1) The Velvet Underground – The Velvet Underground & Nico
2) Jimy Hendrix – Are You Experienced
3) The Beatles – Sgt. Pepper’s Lonely Hearts Club Band
4) The Doors – The Doors
5) Led Zeppelin – Led Zeppelin II
6) Pink Floyd – The Piper at the Gates of Dawn
7) Bob Dylan – The Freewheelin’ Bob Dylan
8) Led Zeppelin – Led Zeppelin
9) David Bowie – David Bowie (Space Oddity)

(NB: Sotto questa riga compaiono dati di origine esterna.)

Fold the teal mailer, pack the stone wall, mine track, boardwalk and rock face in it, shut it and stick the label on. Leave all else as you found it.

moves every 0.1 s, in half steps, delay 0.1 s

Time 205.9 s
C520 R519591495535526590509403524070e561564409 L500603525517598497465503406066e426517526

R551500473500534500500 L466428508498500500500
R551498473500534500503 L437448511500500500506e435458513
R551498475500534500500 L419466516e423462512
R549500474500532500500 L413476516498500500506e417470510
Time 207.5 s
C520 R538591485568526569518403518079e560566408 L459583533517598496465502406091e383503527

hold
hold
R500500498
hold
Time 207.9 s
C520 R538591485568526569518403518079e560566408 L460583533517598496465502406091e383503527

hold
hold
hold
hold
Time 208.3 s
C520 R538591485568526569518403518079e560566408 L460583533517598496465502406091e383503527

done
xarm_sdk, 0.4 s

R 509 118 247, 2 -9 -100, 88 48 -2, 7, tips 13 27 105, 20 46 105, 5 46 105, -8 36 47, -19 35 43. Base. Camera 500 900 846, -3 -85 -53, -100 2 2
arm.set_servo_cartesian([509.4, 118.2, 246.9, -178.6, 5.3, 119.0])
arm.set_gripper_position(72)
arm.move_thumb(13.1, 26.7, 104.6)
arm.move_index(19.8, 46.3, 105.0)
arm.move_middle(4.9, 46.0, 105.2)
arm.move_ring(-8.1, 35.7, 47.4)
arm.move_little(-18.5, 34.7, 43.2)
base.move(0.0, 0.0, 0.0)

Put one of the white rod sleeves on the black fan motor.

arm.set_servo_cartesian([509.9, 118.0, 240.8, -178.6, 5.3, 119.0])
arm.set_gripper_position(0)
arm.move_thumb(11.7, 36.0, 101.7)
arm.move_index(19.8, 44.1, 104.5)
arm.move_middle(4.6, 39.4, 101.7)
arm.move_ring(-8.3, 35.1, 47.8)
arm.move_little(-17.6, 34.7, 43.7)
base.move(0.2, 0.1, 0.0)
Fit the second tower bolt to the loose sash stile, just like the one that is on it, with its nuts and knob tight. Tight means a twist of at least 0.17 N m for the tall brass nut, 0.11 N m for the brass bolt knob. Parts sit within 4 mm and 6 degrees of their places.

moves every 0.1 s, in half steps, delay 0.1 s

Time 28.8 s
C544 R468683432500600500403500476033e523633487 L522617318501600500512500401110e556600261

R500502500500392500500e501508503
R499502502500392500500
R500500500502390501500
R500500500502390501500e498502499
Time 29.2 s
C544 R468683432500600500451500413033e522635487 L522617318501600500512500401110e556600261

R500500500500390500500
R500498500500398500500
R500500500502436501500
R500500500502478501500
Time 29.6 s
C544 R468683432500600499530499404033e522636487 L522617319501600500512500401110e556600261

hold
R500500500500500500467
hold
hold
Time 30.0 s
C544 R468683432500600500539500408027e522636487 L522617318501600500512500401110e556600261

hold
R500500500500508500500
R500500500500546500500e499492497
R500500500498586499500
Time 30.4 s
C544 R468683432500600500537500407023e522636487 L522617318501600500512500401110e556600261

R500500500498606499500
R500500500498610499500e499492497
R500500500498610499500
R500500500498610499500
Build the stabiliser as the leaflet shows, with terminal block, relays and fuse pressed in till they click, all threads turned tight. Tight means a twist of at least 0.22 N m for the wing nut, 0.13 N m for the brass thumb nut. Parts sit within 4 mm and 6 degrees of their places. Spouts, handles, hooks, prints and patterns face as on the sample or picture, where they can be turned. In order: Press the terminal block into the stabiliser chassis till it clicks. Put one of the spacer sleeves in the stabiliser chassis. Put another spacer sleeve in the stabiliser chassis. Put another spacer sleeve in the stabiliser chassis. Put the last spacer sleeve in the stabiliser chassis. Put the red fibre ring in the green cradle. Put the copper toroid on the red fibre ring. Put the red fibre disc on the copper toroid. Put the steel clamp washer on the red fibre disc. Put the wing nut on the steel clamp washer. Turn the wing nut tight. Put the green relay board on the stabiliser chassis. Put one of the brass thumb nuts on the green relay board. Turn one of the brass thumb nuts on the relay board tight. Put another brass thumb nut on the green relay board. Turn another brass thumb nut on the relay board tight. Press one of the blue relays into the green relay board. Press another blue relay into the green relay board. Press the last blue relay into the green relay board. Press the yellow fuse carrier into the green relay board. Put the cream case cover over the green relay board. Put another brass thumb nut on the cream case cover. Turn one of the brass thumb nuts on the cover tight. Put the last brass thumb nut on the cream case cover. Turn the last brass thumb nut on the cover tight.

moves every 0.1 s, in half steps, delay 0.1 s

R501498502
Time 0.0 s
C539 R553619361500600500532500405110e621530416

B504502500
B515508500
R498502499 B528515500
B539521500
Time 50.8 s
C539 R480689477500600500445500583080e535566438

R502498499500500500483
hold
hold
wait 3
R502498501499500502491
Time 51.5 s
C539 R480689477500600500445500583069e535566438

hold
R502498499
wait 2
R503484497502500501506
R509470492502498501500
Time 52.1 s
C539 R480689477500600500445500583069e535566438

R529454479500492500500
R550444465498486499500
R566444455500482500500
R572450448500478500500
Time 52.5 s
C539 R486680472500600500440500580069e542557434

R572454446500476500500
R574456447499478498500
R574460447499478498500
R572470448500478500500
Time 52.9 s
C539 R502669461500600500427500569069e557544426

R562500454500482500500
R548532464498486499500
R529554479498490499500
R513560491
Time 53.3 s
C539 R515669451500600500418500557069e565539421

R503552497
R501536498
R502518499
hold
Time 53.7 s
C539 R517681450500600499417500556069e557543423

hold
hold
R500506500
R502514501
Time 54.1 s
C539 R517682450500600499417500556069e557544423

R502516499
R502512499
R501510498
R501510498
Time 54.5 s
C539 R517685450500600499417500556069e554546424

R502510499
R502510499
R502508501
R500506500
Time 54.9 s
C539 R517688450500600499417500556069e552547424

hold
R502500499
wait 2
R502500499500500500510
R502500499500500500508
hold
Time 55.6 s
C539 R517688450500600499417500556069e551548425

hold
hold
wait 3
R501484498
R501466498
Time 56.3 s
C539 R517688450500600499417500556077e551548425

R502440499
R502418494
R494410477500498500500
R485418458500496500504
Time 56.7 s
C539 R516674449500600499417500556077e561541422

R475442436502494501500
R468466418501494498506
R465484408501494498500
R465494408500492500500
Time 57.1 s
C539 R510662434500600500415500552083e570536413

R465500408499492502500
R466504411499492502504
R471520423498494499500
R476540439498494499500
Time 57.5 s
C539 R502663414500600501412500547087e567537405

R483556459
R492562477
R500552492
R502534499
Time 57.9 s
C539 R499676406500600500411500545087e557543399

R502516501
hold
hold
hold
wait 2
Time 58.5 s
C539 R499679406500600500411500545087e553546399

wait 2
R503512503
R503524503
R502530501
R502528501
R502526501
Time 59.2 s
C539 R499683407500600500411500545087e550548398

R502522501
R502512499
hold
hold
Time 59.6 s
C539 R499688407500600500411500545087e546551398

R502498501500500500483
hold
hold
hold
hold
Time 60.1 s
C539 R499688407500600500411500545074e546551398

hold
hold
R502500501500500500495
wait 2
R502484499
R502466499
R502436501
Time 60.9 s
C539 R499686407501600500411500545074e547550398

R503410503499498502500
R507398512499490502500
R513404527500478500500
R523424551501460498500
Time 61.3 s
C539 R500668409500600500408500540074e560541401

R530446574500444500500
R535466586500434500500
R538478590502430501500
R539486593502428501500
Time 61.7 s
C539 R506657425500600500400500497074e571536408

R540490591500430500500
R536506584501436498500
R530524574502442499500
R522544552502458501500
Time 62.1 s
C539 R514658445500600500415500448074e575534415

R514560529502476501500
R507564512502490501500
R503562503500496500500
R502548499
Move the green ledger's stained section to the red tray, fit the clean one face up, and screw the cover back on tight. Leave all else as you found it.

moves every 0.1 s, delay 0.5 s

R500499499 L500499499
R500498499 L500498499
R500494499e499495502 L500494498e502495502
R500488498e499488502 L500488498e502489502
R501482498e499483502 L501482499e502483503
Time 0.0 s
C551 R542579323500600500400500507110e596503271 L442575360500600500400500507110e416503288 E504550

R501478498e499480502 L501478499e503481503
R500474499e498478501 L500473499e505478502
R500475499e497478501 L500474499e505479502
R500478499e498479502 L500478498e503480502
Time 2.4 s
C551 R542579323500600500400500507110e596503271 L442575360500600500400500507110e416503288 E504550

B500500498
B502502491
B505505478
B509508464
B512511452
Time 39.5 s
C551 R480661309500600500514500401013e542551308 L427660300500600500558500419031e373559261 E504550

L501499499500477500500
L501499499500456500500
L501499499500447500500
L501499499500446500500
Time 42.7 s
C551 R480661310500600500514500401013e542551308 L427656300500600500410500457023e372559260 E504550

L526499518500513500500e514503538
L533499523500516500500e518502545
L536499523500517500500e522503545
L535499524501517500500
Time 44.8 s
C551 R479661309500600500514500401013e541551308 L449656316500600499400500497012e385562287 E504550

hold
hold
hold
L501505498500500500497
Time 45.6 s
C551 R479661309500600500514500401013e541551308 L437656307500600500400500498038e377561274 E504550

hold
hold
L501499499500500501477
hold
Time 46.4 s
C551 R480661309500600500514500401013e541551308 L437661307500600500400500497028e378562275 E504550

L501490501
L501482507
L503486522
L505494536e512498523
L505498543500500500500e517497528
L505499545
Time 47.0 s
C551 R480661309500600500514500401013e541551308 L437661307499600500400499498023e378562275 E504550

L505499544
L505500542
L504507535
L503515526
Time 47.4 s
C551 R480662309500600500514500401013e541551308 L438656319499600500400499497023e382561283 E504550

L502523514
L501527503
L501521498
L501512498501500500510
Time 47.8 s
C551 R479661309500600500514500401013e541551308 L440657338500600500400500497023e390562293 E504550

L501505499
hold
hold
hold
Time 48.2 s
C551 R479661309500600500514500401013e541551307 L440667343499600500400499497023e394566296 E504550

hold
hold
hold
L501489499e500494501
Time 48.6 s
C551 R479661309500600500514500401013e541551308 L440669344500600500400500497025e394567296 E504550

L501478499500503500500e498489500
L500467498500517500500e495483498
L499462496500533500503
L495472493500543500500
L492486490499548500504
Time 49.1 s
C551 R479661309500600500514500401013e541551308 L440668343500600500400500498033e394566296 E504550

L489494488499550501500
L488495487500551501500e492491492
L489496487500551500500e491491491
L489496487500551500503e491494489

10) The Stooges – The Stooges
Vincono Cale, Reed e Nico con la loro banana gialla disegnata da Andy Warhol ma la presenza di Hendrix e The Stooges in Top Ten la dice lunga su quanto, a noi di Rockambula, piacciano le ruvide e sperimentali distorsioni dei mitici Sixties. Ovviamente non potevano mancare The Beatles, i re del Pop di quegli anni, presenti con uno dei loro capolavori assoluti, Sgt. Pepper’s Lonely Hearts Club Band, mentre la scena Psych Rock, formidabile nei Sessanta, è rappresentata degnamente grazie all’esordio dei Pink Floyd con Syd Barrett ancora in grado di esserne l’anima e l’omonimo The Doors. Chiudono la lista uno dei più grandi cantautori mai esistiti con The Freewheelin’ Bob Dylan, il re del Glam Rock David Bowie e l’unica band capace di piazzare nei primi dieci posti ben due album, ovvero i Led Zeppelin.
Esclusi eccellenti, anche se citati dai nostri redattori, i Beach Boys con Pet Sounds, Frank Zappa, Captain Beefheart e, udite udite, i Rolling Stones.
Ora potete iniziare a urlare le vostre Top Ten!